“I… I don’t know when I was awake and when I was asleep. I was dreaming about a fire, having a nightmare. I don’t know when I woke up. I don’t know how much of it was a dream and how much was real.”
“How long was your girlfriend there?”
“Just a few minutes. I was tired… she didn’t stay.”
“Did she want to?”
“I don’t know.”
“Did you walk her out? Lock the door behind her?”
“No. I was already falling asleep… she saw herself out.”
“Are you sure?”
“Yes. I didn’t walk her out. I was too tired.”
“Are you sure she left?”
Zachary felt the cold through his blanket. He was starting to shiver. Another night out in the cold, nearly killed under suspicious circumstances. He thought of Kenzie in his dream. How she knew something. She knew who it was that was trying to kill him. She was helping them. Had he heard her leave the apartment? Or had she merely walked out of the room and waited until she was sure he was asleep? She was the one he told everything to. She was the one who knew about the fire when he was ten. She could have put something in his drink at the Four-Leaf Clover to make him sleep more soundly.
He won’t wake up. He’ll never know.
“I… I’m sure she did,” he protested, but he knew they could hear the doubt in his voice. That they knew very well he wasn’t sure. He could never be sure. He’d fallen asleep. He hadn’t walked her out. Locked the bolt behind her.
“Mr. Goldman,” the policeman said.
“Yes?”
“Are you the same Mr. Goldman who was in an accident a few weeks ago? In a car? Brake lines cut?”
Zachary swallowed. He took in a deep breath. Too sudden; he started coughing and had a hard time getting back under control again.
“Yes. That was me.”
“Who is trying to kill you?”
“I don’t know.”
“This girlfriend. Was she with you before the car accident?”
“She was in the accident with me,” Zachary said, sure it proved Kenzie’s innocence. “She couldn’t have been the one who did it. We both could have died.”

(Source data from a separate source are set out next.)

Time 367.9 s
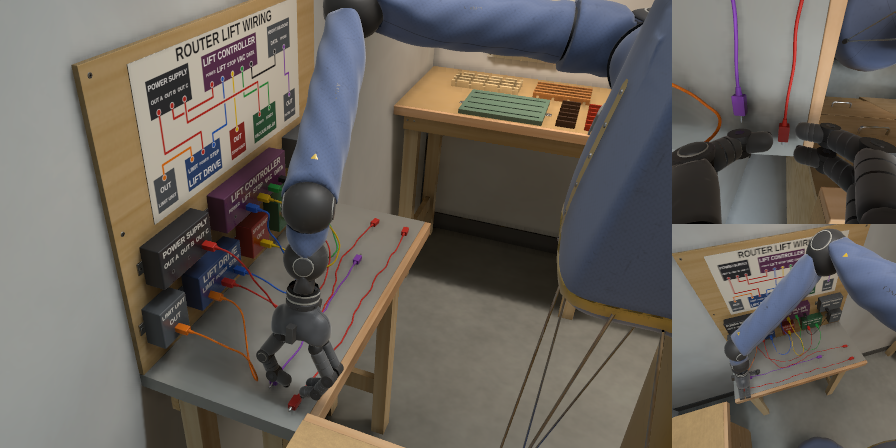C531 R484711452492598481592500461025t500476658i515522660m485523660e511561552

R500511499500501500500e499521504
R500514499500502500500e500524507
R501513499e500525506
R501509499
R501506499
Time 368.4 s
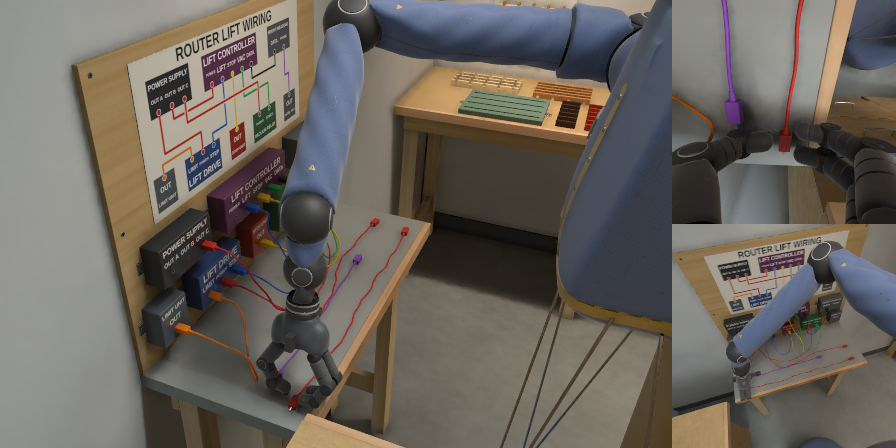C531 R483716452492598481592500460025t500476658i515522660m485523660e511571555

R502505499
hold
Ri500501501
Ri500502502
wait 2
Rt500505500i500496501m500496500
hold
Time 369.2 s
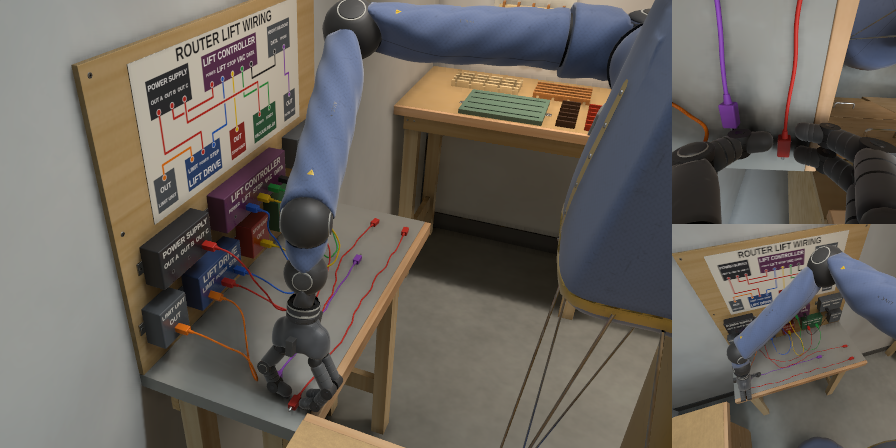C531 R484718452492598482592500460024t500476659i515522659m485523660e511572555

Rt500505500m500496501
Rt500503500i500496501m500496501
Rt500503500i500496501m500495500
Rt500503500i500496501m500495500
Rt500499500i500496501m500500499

“Maybe that was the plan. For the two of you to die together.”
“No… I don’t even know her that well. We’ve only gone out a few times.”

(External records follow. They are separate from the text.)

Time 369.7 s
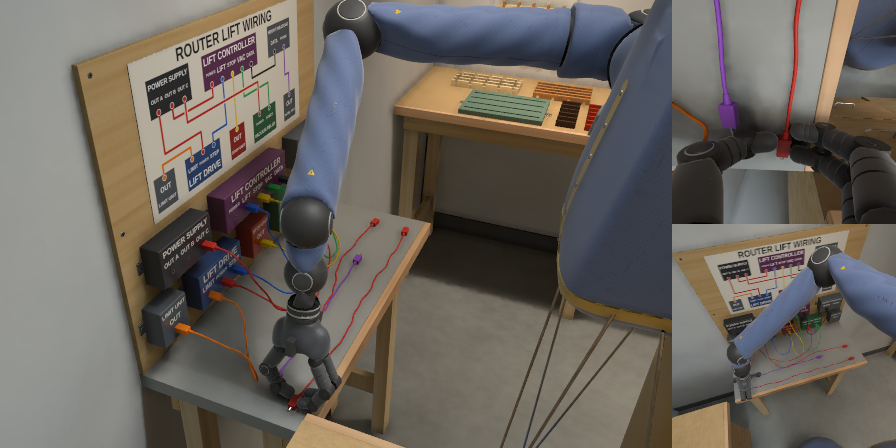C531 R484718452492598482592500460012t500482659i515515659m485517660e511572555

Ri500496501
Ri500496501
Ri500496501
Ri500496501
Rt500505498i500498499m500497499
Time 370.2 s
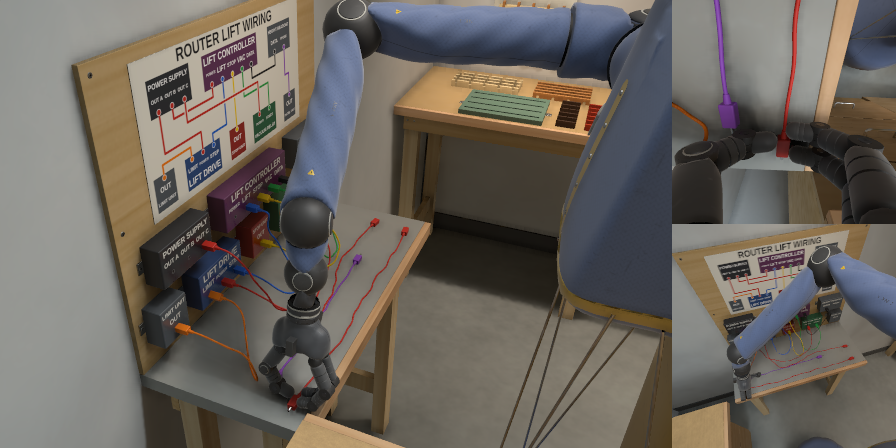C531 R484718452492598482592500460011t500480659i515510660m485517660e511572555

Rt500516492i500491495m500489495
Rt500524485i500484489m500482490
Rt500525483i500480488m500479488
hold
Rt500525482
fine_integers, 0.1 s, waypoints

“Uh-huh. Is there someone else who has motive to kill you?”
“I… the other officers who questioned me after the car accident… they have the details about the cases I was working on… I’m a private detective. I’ve been getting threatening notes.”

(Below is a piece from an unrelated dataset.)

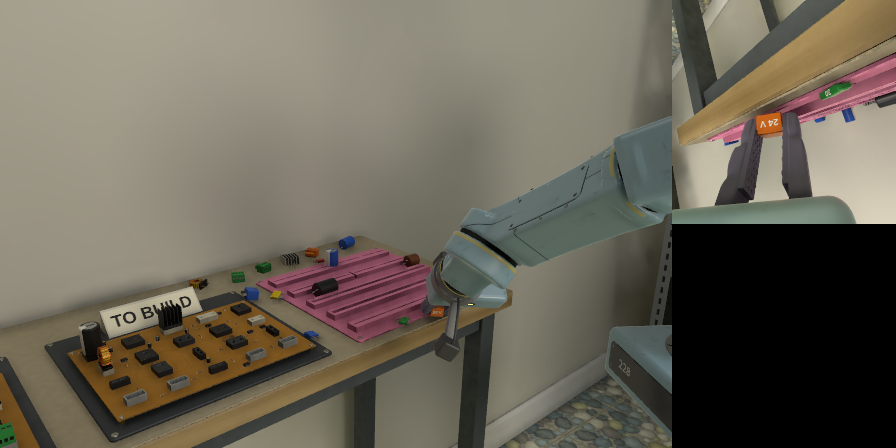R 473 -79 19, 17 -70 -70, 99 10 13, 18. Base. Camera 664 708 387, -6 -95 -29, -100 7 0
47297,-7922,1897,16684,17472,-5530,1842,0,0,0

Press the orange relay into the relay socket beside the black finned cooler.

“I’d say this goes well beyond threatening notes.”
Zachary nodded. He put the oxygen mask over his mouth, both to breathe the warmer air that didn’t tear at his throat, and to hide behind it, so he didn’t have to speak while he was sorting out his thoughts.
“Anyone else we should be aware of?”
He breathed the warm air, not wanting to answer the question.
“Mr. Goldman?”
“My ex-wife was here tonight too.”
“You have an ex-wife? Any reason she might be upset with you? Other than being jealous that you were seeing someone else?”
“She wasn’t jealous of Kenzie… but she was pretty mad. She hit me,” Zachary touched the cheek that she had slapped. “And she said… that it was my fault that she got cancer.”
The policeman’s brows furrowed. “And how was it your fault that she got cancer? It’s not usually something contagious.”
“Because… dealing with me made her stressed. She got cancer because her body’s defenses were down… or something. I don’t know. Does it have to make sense?”
“When do they?” the fire chief intoned, rolling his eyes. “I’ve got three exes, and there’s no point in trying to reason with them. I’m probably lucky none of them have tried to kill me.”
Zachary rubbed at one of the scorch marks on his pants, seeing whether it would come off, or whether the fabric itself was burned.
“She knows… that I would normally take a Xanax and go to sleep after a panic attack. She told Kenzie so.”
“So, she had good reason to think you would sleep through just about anything,” the cop observed.
“Yeah.” Zachary rubbed some more. He was going to have to get new clothes. Not just to replace the ones that he was wearing, but everything. None of the clothes that were in his apartment were going to be salvageable. If they hadn’t burned, they would be smoke damaged. “But I don’t think it was Bridget. I really… I don’t think she would do that. I know she wasn’t there when the brakes were cut. She was on the other side of the city.”
“Or so she told you.”
“No…” He bit his lip and looked at the policeman. “I had a tracker on her car. I know she was on the other side of town.”
The cop gave no indication he intended to arrest Zachary for stalking or any other crime.
“With an ex like that, I’d track her too.”
Chapter Twenty
Zachary was again back at the hospital. After being checked out, he wasn’t admitted. He went to the waiting room to sleep in one of the uncomfortable plastic chairs. He didn’t have anywhere to go, or any way to get there. At least the waiting room was warm. He was around people, so, hopefully, he was safe from whatever psycho was determined to kill him.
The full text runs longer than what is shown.